Extending beyond chiplet communications, NuLinkX extends the reach of NuLink by 10x to at least 20cm, supporting chip-to-chip external routing over a Printed Circuit Board (PCB). NuLinkX increases the design flexibility for high performance systems by providing unmatched bandwidth efficiency externally, helping system designers optimize for high performance workloads by enabling efficient processor clustering and memory expansion .

NuLink for HBM Interconnects: an example

NVIDIA, Google, AMD, Intel: all leverage system designs connecting an ASIC, e.g., GPU, to HBM for AI workloads. Today’s chip designers use advanced packaging to integrate HBMs with other ASICs, effectively a well-defined set of high performance, expensive interconnections enabling fast communication between logic and memory. It works, but its rigid – with silicon interposers, given size limitations of processing technology, we’re limited to 6 HBM3 blocks per SOC today.

Eliyan’s NuLink eliminates the need for such advanced interposers, directly attaching the HBM dies to the ASIC through the organic substrate.

Eliyan NuLink increases the effective area for multi-chip designs, which enables more HBM memory for each ASIC.

Eliyan NuLink increases the effective area for multi-chip designs, which enables more HBM memory for each ASIC. Eliyan


NVIDIA offers two models of the A100 GPU, with 40 and 80GB of HBM, and indicates a 3X performance advantage afforded by the larger memory.

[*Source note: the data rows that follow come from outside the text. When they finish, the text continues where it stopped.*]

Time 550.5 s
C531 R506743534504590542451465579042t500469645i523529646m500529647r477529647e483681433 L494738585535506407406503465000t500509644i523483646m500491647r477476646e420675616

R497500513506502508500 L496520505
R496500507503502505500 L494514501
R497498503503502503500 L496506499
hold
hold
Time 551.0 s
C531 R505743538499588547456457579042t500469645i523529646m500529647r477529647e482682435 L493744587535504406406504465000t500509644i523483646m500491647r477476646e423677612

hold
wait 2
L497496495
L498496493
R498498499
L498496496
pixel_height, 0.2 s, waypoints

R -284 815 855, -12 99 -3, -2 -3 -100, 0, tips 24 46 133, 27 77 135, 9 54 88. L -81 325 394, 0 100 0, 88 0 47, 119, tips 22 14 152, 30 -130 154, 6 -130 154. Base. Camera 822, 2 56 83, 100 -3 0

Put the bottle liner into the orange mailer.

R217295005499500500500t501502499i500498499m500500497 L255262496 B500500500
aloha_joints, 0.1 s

Leveraging NuLink, one could increase the number of HBMs by a factor of two to 160 GB. Assuming linear scaling of the memory benefit in AI training, adopting NuLink triples performance yet again.

Because NuLink connects chiplets without an interposer, the size of the package could increase beyond that of the reticle. One could imagine a three ASIC package with 24 HBM stacks, or 384 GB, as shown above. If one assumed the same performance scaling as NVIDIA enjoys going from 40 to 80 GB, then you could potentially realize a 9X performance boost, assuming the 3 ASICs can process the math without becoming compute bound. Today, ChatGPT is memory bound, not compute bound.

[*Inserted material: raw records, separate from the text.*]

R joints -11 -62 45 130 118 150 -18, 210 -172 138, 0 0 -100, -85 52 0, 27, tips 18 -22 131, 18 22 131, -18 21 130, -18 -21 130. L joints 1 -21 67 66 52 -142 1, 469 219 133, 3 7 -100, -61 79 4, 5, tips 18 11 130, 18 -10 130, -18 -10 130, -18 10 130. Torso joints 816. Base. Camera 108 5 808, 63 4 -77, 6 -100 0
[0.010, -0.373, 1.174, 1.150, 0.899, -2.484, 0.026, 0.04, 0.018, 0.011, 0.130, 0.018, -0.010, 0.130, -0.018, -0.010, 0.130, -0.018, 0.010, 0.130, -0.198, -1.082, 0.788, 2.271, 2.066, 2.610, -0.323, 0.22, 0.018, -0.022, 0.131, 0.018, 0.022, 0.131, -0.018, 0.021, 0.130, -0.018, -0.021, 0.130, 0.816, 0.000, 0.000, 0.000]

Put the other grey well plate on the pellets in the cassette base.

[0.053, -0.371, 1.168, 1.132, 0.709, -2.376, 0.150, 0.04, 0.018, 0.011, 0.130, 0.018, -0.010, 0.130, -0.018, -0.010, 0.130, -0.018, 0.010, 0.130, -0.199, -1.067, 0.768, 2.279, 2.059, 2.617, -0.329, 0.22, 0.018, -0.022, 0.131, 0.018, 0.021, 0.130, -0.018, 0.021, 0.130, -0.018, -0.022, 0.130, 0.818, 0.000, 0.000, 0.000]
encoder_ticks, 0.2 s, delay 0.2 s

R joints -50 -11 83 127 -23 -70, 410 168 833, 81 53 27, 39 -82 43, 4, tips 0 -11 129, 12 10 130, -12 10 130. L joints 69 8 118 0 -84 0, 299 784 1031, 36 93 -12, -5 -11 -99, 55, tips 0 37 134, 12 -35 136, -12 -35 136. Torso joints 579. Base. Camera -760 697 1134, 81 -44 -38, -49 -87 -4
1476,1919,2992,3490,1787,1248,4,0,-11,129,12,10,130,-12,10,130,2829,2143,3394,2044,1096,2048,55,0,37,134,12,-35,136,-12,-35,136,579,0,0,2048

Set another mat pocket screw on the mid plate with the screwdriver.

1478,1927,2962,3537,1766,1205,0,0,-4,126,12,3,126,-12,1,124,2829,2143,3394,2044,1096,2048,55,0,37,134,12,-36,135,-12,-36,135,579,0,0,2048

While having more memory to train a large language model could be impacted by as much as a 10X speedup, inference processing could benefit as well by reducing the accelerator footprint needed to hold the model as one could process large models with fewer ASICs.

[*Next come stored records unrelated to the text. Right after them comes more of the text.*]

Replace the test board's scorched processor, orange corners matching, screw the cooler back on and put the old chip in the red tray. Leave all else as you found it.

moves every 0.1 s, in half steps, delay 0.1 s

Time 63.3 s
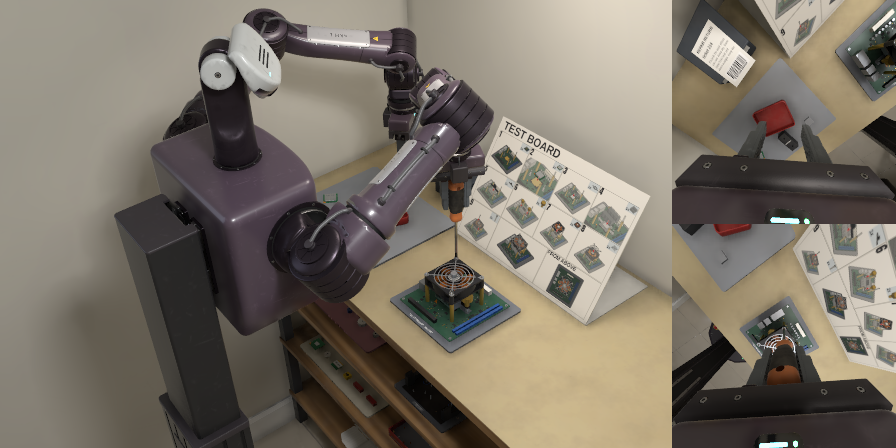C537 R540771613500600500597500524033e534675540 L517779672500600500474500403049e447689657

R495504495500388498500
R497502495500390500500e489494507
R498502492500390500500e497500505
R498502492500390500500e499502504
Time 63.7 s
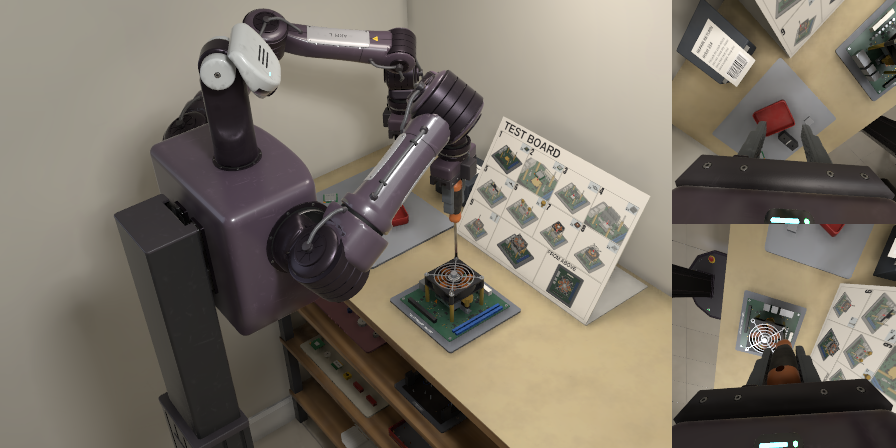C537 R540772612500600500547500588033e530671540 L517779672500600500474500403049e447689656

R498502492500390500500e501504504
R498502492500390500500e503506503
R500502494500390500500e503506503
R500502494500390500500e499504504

At 175 billion parameters, GPT-3 is a huge model requiring upwards of 700 GB of high-performance memory to run. At 80 GB per GPU, that means at least 8 GPUs are needed to run inference on ChatGPT. If the GPU/ASIC is poorly utilized, then a smaller number of chips each with more memory could run the inference query with fewer GPUs, saving millions of dollars at scale. The reduction or simplification of the compute cluster would also translate to significantly more sustainable infrastructure. One larger concoction of an Eliyan based system replaces up to 10 individual A100s. Less aggregate material, energy reduction (both into the POD and dissipation) as well as space are secondary but likely important components to consider.

Conclusions

Eliyan eliminates the need for advanced packaging such as silicon interposers in chiplet designs and all its associated limitations and complexities; therefore, may win client deployments based on their PHY technologies that lower costs, improve yields and improve chip time to market. Additionally, companies such as NVIDIA, Intel, AMD, and Google could license the NuLink IP, or buy NuGear chiplets from Eliyan, to eliminate the performance bottlenecks imposed by limitations of silicon interposers size and enable them to achieve higher-performance AI and HPC SoCs.

We believe that Eliyan has found a niche in the chiplet world that could turn into a bonanza.